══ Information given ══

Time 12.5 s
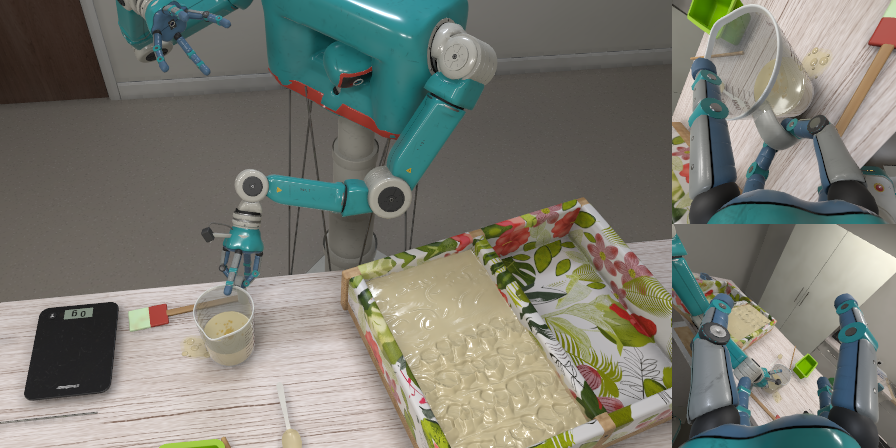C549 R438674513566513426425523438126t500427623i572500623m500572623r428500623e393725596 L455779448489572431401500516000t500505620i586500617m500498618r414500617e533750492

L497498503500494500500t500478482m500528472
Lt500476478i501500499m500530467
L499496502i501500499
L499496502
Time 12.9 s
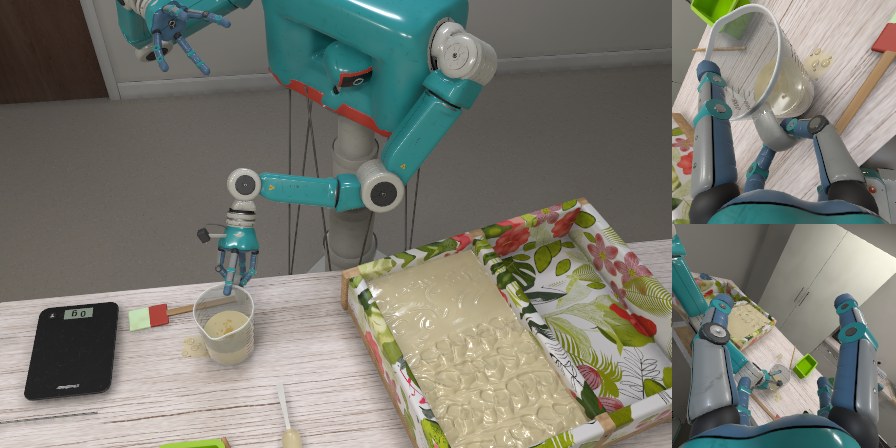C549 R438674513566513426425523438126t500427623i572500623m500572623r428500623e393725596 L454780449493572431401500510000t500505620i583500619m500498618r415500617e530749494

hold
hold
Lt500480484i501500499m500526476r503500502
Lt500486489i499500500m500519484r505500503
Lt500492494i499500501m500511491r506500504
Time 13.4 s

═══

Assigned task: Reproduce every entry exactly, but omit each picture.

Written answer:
Time 12.5 s
C549 R438674513566513426425523438126t500427623i572500623m500572623r428500623e393725596 L455779448489572431401500516000t500505620i586500617m500498618r414500617e533750492

L497498503500494500500t500478482m500528472
Lt500476478i501500499m500530467
L499496502i501500499
L499496502
Time 12.9 s
C549 R438674513566513426425523438126t500427623i572500623m500572623r428500623e393725596 L454780449493572431401500510000t500505620i583500619m500498618r415500617e530749494

hold
hold
Lt500480484i501500499m500526476r503500502
Lt500486489i499500500m500519484r505500503
Lt500492494i499500501m500511491r506500504
Time 13.4 s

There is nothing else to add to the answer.